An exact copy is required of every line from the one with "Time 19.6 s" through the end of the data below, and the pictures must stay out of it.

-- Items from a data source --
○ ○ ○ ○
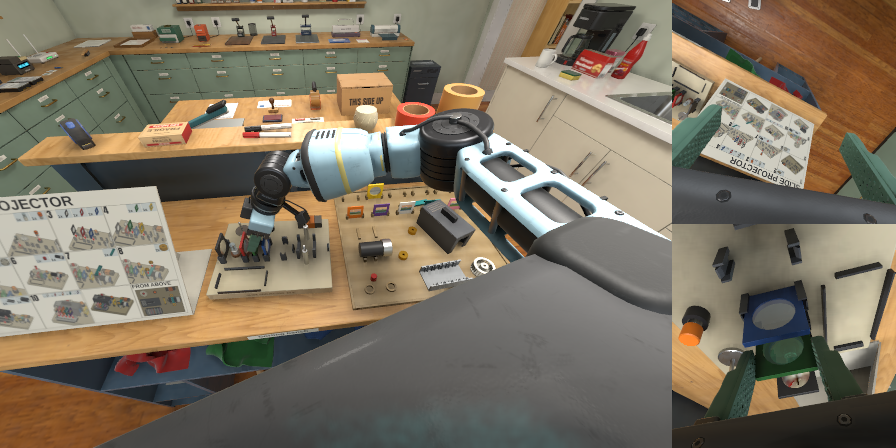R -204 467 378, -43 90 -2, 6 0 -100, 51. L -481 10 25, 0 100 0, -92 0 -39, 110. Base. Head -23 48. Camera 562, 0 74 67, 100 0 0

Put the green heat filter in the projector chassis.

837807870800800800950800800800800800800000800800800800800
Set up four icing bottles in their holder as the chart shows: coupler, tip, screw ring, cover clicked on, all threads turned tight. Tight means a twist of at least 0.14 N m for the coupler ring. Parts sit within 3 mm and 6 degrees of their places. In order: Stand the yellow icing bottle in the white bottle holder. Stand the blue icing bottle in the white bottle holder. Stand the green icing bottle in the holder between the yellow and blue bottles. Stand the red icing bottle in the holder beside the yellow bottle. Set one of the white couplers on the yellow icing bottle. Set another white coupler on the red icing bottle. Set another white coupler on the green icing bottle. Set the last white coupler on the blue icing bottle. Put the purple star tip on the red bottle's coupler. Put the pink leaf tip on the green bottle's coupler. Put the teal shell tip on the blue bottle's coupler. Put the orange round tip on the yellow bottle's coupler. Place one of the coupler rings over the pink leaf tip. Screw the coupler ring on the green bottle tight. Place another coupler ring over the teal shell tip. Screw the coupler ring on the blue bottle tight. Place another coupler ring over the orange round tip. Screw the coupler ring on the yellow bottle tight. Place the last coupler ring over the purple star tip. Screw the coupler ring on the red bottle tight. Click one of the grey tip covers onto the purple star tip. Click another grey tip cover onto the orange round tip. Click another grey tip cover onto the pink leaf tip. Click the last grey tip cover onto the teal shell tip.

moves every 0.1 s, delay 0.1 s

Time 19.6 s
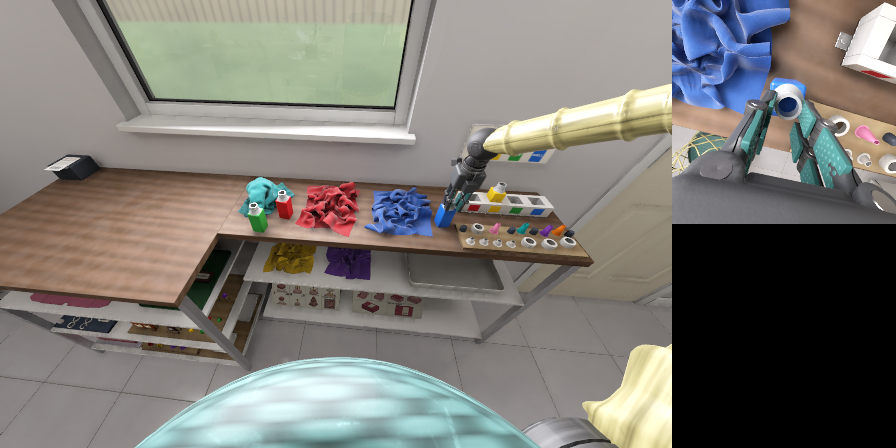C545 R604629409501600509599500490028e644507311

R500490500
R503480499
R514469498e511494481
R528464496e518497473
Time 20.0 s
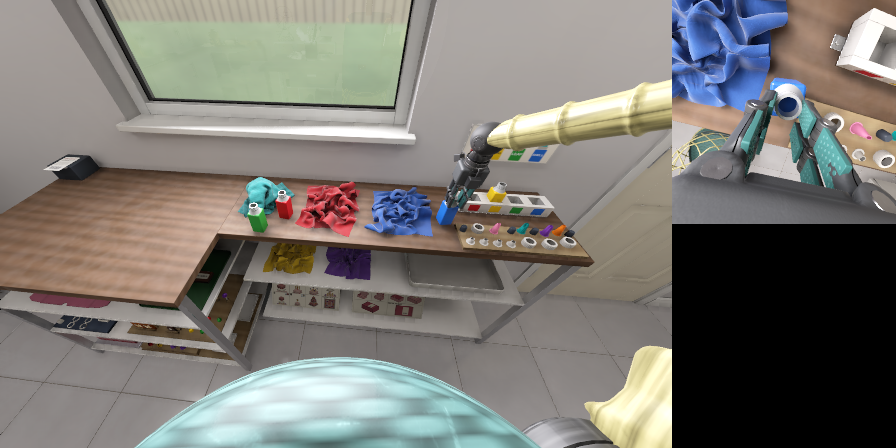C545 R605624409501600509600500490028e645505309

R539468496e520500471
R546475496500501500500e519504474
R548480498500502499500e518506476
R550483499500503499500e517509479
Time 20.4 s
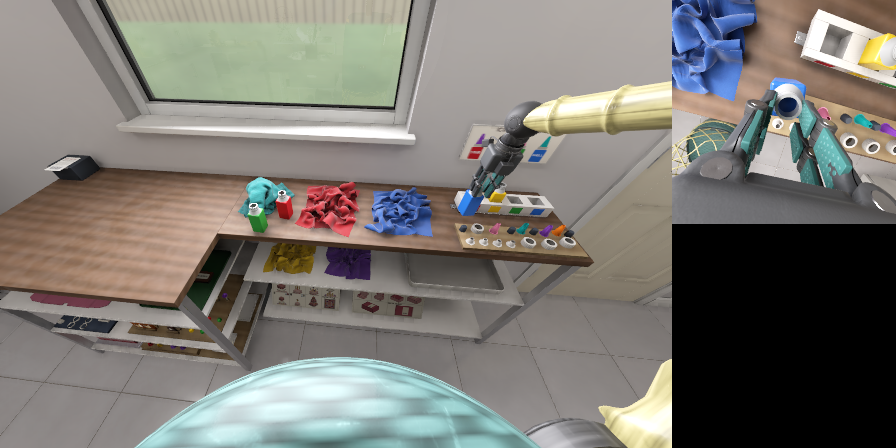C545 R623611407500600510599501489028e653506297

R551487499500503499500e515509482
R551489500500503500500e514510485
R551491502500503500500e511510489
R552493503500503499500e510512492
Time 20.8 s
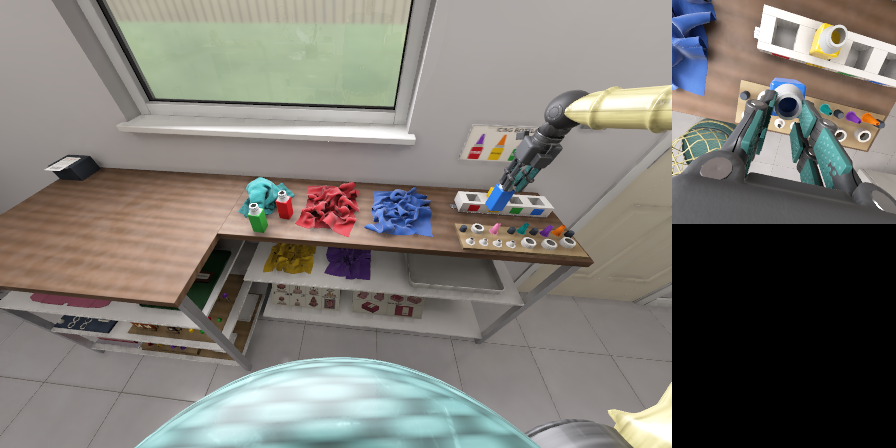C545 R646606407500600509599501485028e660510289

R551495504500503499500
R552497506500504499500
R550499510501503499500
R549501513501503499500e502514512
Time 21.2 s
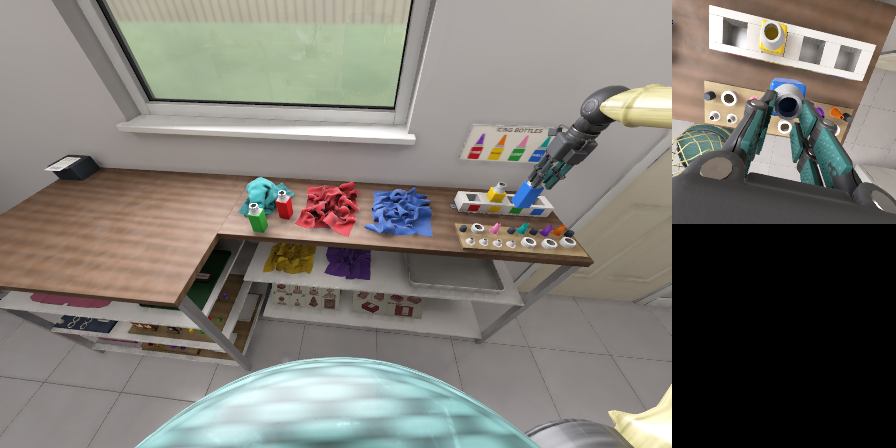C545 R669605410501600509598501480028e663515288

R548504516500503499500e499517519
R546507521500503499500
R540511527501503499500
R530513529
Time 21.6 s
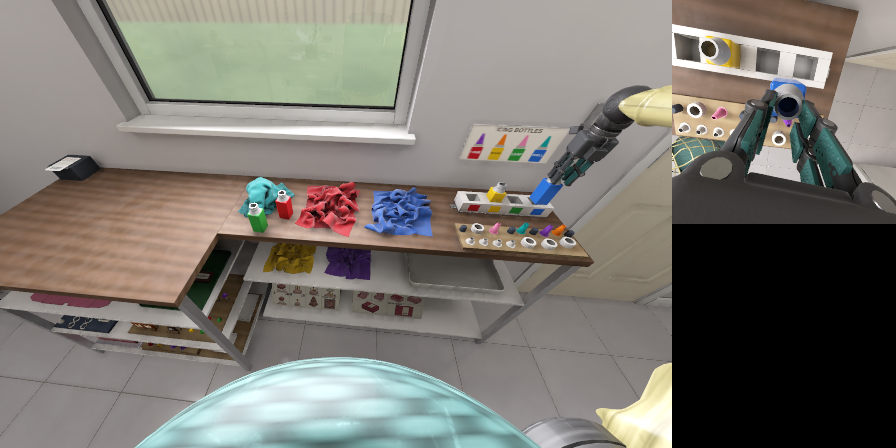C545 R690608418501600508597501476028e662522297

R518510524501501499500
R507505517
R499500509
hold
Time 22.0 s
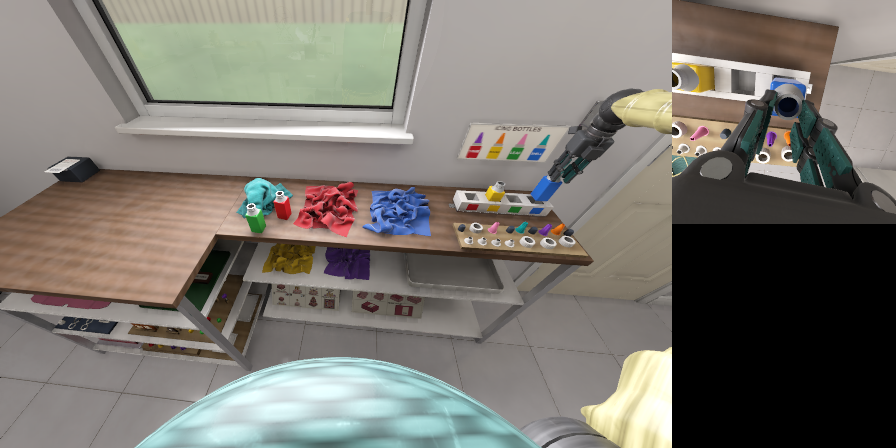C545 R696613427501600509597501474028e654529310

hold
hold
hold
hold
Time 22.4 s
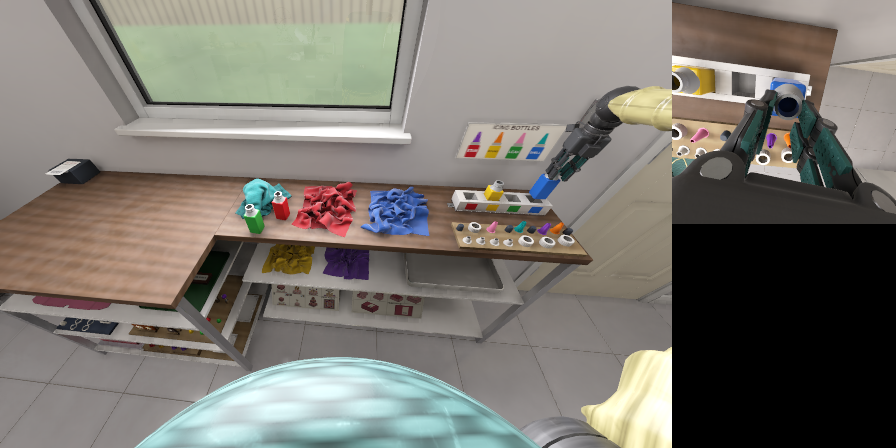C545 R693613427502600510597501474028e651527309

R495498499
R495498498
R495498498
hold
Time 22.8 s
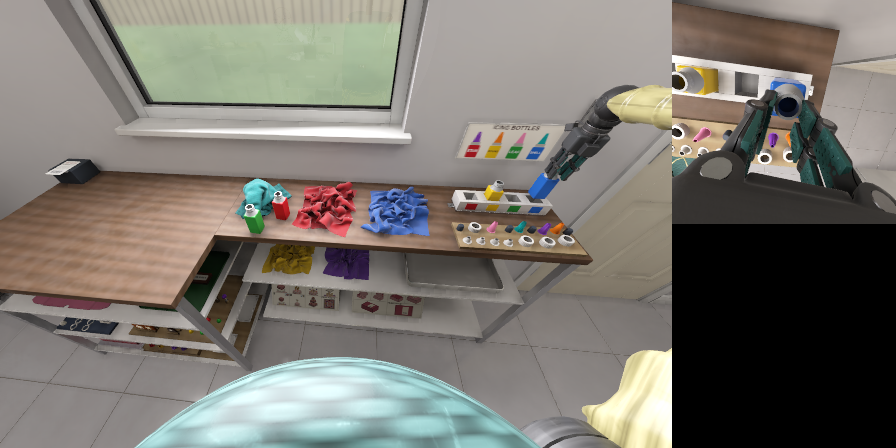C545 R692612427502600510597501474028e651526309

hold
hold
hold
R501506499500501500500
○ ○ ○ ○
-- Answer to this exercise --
Time 19.6 s
C545 R604629409501600509599500490028e644507311

R500490500
R503480499
R514469498e511494481
R528464496e518497473
Time 20.0 s
C545 R605624409501600509600500490028e645505309

R539468496e520500471
R546475496500501500500e519504474
R548480498500502499500e518506476
R550483499500503499500e517509479
Time 20.4 s
C545 R623611407500600510599501489028e653506297

R551487499500503499500e515509482
R551489500500503500500e514510485
R551491502500503500500e511510489
R552493503500503499500e510512492
Time 20.8 s
C545 R646606407500600509599501485028e660510289

R551495504500503499500
R552497506500504499500
R550499510501503499500
R549501513501503499500e502514512
Time 21.2 s
C545 R669605410501600509598501480028e663515288

R548504516500503499500e499517519
R546507521500503499500
R540511527501503499500
R530513529
Time 21.6 s
C545 R690608418501600508597501476028e662522297

R518510524501501499500
R507505517
R499500509
hold
Time 22.0 s
C545 R696613427501600509597501474028e654529310

hold
hold
hold
hold
Time 22.4 s
C545 R693613427502600510597501474028e651527309

R495498499
R495498498
R495498498
hold
Time 22.8 s
C545 R692612427502600510597501474028e651526309

hold
hold
hold
R501506499500501500500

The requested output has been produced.